Na língua inglesa, estabelece-se a distinção
entre doença como entidade fisiopatológica (disease),
com o seu quadro clínico constituído por um conjunto de sinais e sintomas, e
doença como a vivência da enfermidade pelo paciente individual (illness), o que inclui a sua
interpretação cognitiva da experiência de estar doente. Cada pessoa perceciona a
doença à sua maneira. Segundo o bioeticista Edmund Pellegrino, «essa perceção é pessoal e única, uma
vez que cada pessoa interpreta de modo diferente o facto de estar doente ou com
saúde». Sendo assim, a preocupação dos médicos não deveria ser apenas identificar
e tratar a doença como entidade clínica, mas terem em conta esta dimensão
antropológica ou biopsicossocial, que influencia significativamente o processo
terapêutico e é indispensável para que uma decisão médica, correta do ponto de
vista biomédico, possa também ser considerada uma decisão ética.

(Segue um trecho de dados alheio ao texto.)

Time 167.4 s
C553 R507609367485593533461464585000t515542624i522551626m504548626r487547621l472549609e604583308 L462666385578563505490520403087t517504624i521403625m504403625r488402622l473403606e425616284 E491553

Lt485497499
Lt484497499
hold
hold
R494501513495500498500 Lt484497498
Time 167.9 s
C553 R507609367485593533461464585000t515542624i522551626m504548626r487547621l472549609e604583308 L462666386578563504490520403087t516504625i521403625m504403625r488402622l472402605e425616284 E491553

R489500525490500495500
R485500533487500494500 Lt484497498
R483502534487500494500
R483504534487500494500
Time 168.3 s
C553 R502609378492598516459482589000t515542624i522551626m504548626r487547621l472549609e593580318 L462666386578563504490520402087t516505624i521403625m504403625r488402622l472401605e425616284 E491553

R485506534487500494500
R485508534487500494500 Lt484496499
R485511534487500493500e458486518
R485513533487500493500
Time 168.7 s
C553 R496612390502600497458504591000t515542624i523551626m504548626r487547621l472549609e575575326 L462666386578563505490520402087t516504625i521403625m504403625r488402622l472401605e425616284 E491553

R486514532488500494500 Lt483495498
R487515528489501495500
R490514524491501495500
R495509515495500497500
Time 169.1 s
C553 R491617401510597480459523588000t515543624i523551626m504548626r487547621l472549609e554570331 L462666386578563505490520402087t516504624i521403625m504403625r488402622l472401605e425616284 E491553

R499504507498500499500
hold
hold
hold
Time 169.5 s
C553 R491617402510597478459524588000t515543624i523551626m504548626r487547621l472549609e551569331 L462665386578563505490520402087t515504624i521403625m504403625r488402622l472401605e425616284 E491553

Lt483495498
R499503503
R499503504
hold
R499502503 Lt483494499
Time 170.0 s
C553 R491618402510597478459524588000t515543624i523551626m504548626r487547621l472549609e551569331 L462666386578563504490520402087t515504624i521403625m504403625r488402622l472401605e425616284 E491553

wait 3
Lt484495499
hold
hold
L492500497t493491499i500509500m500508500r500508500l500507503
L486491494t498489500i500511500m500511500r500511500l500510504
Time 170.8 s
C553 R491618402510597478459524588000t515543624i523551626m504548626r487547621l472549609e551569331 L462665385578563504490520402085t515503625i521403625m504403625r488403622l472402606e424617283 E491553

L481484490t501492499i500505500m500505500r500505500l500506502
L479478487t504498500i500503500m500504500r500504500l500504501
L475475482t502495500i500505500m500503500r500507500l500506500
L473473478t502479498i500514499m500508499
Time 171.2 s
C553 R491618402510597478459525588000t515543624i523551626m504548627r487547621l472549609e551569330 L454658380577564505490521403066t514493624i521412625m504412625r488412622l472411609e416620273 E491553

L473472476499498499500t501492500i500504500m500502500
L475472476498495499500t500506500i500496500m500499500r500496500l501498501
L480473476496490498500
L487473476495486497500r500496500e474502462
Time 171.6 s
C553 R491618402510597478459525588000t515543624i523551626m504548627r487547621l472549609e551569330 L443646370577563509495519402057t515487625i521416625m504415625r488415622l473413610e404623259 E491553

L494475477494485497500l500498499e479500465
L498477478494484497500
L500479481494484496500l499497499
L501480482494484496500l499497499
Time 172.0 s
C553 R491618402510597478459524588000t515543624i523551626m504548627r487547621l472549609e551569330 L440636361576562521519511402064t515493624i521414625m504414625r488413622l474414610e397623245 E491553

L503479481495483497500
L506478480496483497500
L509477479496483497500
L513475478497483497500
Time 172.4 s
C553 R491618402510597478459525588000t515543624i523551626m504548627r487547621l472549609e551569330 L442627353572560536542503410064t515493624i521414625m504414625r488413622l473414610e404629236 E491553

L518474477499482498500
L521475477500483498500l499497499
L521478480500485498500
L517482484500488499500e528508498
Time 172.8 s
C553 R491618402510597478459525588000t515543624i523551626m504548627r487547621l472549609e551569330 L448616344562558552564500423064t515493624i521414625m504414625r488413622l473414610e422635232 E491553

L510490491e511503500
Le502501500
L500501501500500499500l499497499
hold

Pellegrino rejeita o dualismo platónico e
cartesiano. Considera o ser humano como uma unidade e a doença como um fator
perturbador e desintegrador, nas suas vertentes biológica, psíquica, social e
espiritual. Por outro lado, na sua opinião, distinta da célebre definição de
saúde da Organização Mundial de Saúde, uma pessoa pode considerar-se saudável
apesar de alguns condicionalismos de natureza física ou mental, desde que não a
impeçam de realizar os seus projetos de vida.
No encontro clínico o paciente encontra-se num
estado de vulnerabilidade devido à doença, numa relação desigual com o médico
em conhecimento, experiência e poder acerca da sua condição. Nesta relação
assistencial, tão assimétrica e desproporcionada, o ónus da responsabilidade
recai sobre os ombros do elemento mais forte do binómio, ou seja, do médico. Os
pacientes, dada a sua situação de vulnerabilidade, dependência, ansiedade e
limitação da liberdade, causados pela doença, são “obrigados” a confiar nos
médicos que, por sua vez, assumiram o compromisso solene, expresso no Juramento
Hipocrático, de usarem os seus conhecimentos e competências em benefício do
doente.
A doença ocasiona alterações não apenas
orgânicas, que são as mais comuns, mas também psíquicas, sociais e espirituais.
Edmund Pellegrino alude ainda ao facto de a enfermidade, sobretudo nos casos
mais graves, suscitar um receio existencial, nem sempre verbalizado: «será este
o princípio do fim da minha existência?». Aponta também a presença, muitas
vezes, de um sentimento de culpa por parte do paciente por se encontrar nessa
condição, ainda mais exacerbado quando a causa da sua doença poderia ter sido
prevenida com a adoção de um estilo de vida mais saudável. Pode também sentir
vergonha ou humilhação pela perda de privacidade resultante do seu estado
clínico, principalmente em caso de internamento em unidades hospitalares
sobrelotadas e com condições precárias para os cuidados de higiene e alimentação.
Ainda que, na maioria das vezes, os doentes ultrapassem estas dificuldades sem
sequelas, há situações em que o risco de desenvolverem perturbações mentais é
mais notório, nomeadamente nas doenças crónicas, degenerativas, terminais ou
que alterem significativamente a sua imagem corporal. Deste modo, é fundamental
que os médicos e outros profissionais de saúde procurem minimizar este estado
de vulnerabilidade que os pacientes apresentam, em maior ou menor grau, através
de uma conduta exemplar, ao serviço da pessoa doente.